Adolescence can be a difficult time for many teens, and for singer Sam Smith, it was marked by painful physical changes and bullying. Smith discussed their experiences as a young teenager on the latest episode of Penn Badgley’s podcast “Podcrushed.”
“I had surgery on my chest when I was 13 years old, because I had a growing chest,” Smith told Badgley, referencing a procedure they first discussed publicly in 2019. “There were all sorts of reasons why, but mainly, I was just getting so teased, I couldn’t go swimming in school, and getting changed in the locker room was hell.

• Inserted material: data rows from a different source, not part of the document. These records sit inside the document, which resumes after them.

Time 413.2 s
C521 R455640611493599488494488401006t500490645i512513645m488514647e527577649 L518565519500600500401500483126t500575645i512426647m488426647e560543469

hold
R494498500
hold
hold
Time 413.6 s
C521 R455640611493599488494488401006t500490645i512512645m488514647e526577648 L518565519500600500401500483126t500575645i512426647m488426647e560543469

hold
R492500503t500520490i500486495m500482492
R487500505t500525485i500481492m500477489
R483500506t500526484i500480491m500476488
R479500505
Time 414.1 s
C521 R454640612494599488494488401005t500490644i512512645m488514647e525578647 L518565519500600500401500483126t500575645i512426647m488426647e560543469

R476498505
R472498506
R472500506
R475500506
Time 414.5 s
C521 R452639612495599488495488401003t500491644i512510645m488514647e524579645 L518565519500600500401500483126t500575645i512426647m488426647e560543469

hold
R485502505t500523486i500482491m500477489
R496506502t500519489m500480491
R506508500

So I got liposuction when I was 13 years old.”
Smith, who identifies as nonbinary and queer, praised their parents for being “hugely supportive of the whole thing, because they just saw how much it was crippling everything about me.” Smith described the “brutal” years attending Catholic school at age 12, saying they were “so obviously gay,” popular, “really chubby, round and pink,” and comfortable with their queerness after coming out to a female friend at age 10.
Despite this, Smith said their weight was a constant source of distress. “My queerness was something that I could handle and could have a grasp on, but my weight as a kid was the hardest thing for me in school and, weirdly, the thing I got teased most about,” Smith said.

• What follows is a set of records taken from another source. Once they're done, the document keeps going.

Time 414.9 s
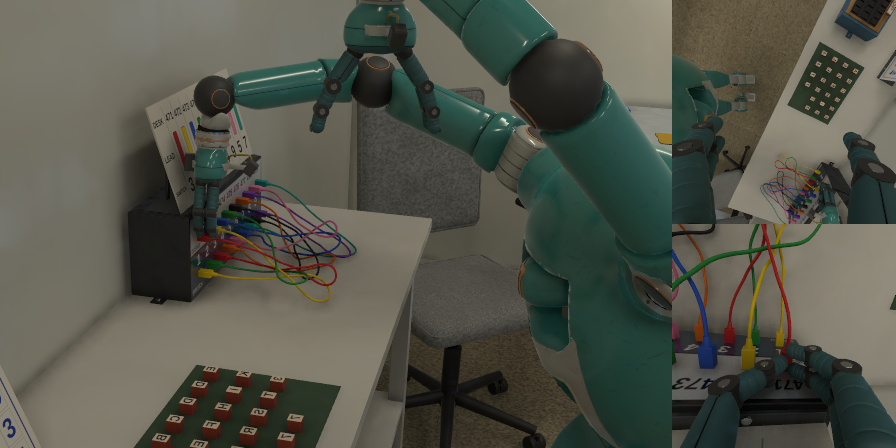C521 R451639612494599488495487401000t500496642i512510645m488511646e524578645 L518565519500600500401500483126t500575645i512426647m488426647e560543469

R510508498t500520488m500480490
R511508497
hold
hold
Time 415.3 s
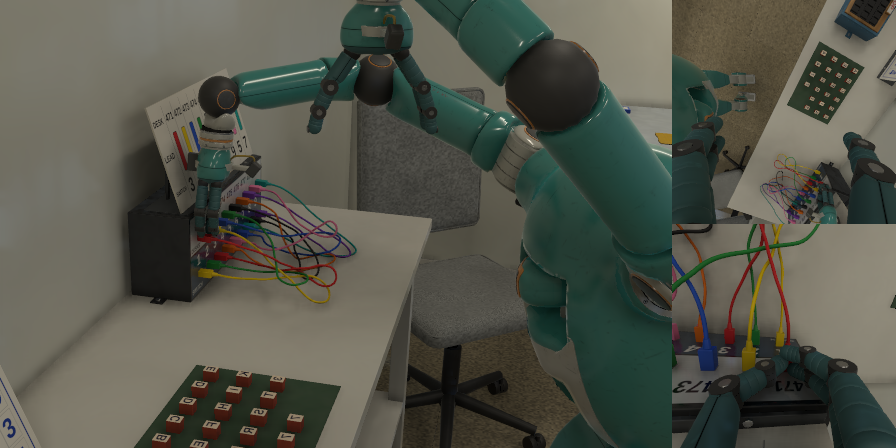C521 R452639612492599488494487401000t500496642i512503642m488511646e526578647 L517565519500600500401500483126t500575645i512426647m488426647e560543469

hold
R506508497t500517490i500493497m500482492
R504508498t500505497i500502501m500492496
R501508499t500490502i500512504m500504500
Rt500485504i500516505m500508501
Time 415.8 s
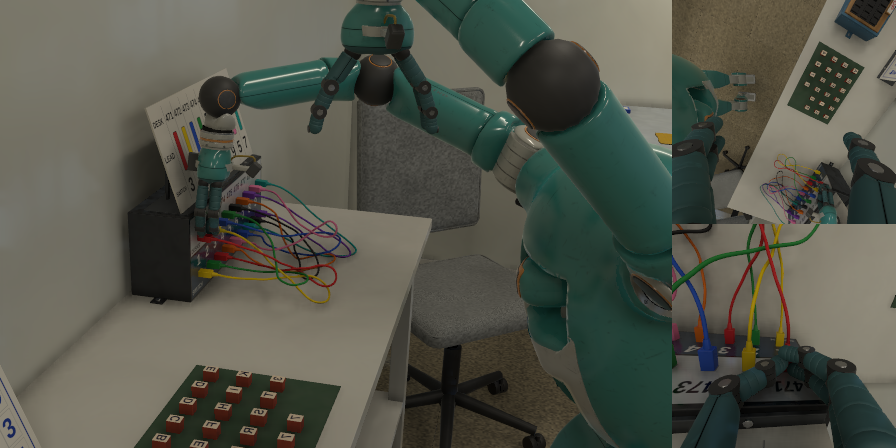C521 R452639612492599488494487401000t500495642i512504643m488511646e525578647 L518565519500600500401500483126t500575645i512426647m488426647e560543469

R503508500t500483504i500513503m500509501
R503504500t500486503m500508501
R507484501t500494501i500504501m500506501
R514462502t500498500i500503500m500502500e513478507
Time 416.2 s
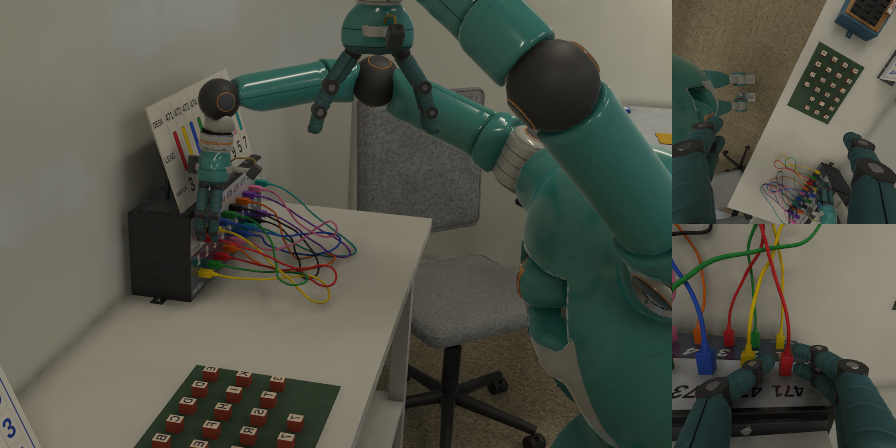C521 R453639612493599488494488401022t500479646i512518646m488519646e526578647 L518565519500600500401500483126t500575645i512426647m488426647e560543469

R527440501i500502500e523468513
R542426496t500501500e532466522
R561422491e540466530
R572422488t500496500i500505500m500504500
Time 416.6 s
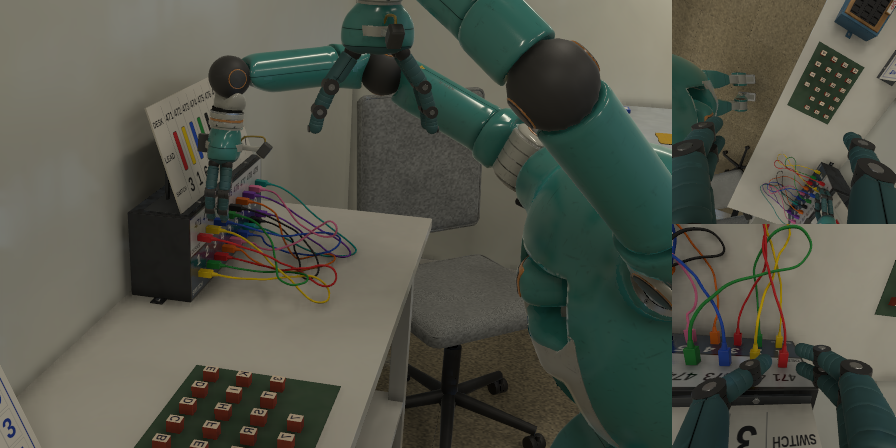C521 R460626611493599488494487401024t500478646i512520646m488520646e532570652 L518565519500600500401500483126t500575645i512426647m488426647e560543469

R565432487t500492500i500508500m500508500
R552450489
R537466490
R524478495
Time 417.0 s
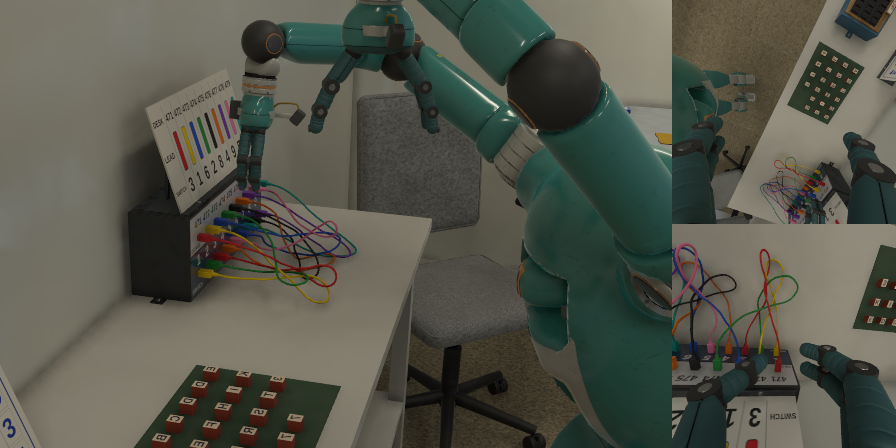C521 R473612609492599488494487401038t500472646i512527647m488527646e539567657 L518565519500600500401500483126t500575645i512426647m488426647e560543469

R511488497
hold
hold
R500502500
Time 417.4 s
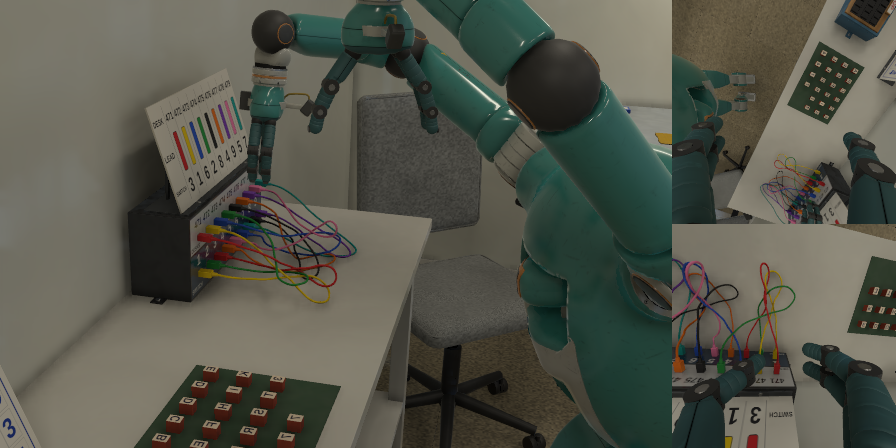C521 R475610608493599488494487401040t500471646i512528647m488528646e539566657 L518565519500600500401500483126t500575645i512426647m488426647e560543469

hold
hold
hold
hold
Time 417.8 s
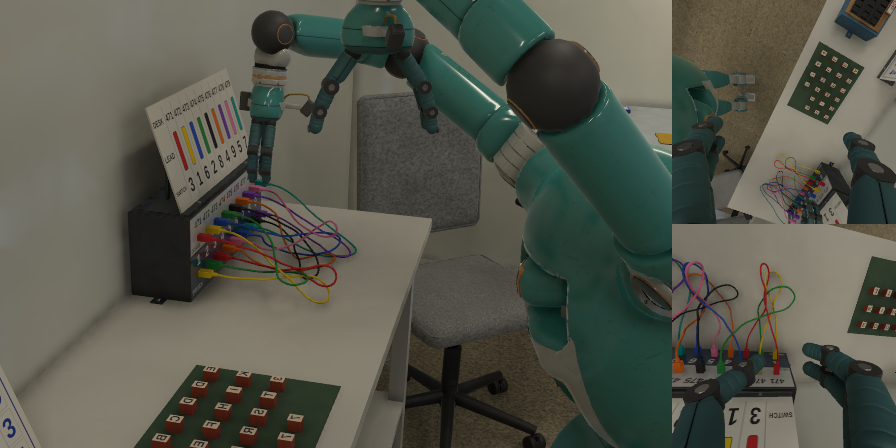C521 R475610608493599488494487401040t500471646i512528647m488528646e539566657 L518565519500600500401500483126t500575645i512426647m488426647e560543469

Smith recalled struggling with food and body image. “The liposuction, it worked, but it was also a nightmare because they gave me a bandage,” Smith said, describing a bra-like garment they were supposed to wear for a month during recovery but ended up wearing for nearly a year. “If I wore the bandage, it meant that I would get to the front of the lunch queue,” Smith said. “So I just kept this bandage on for nearly a year, and I’d be like, ‘Oh, don’t come close to me,’ and then I’d just get first at lunch and I’d eat more and eat more and eat more… so the surgery never really worked because I just love food.”
Smith has spoken publicly about body image struggles before, including in a 2019 social media post in which they described avoiding photos without a shirt early in their career. “In the past, if I have ever done a photo shoot with so much as a T-shirt on, I have starved myself for weeks in advance and then picked and prodded at every picture and then normally taken the picture down,” Smith wrote at the time, adding that support from fans has helped them be more open about these issues.
Smith is scheduled to begin a 12-show “To Be Free” residency at the Warsaw in New York City on Nov. 26, followed by a 20-night residency at the Castro Theatre in San Francisco.